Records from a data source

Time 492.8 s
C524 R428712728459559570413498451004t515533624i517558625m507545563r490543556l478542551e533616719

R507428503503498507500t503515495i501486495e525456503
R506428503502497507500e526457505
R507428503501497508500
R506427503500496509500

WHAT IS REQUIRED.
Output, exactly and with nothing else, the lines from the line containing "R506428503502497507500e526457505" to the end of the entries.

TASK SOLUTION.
R506428503502497507500e526457505
R507428503501497508500
R506427503500496509500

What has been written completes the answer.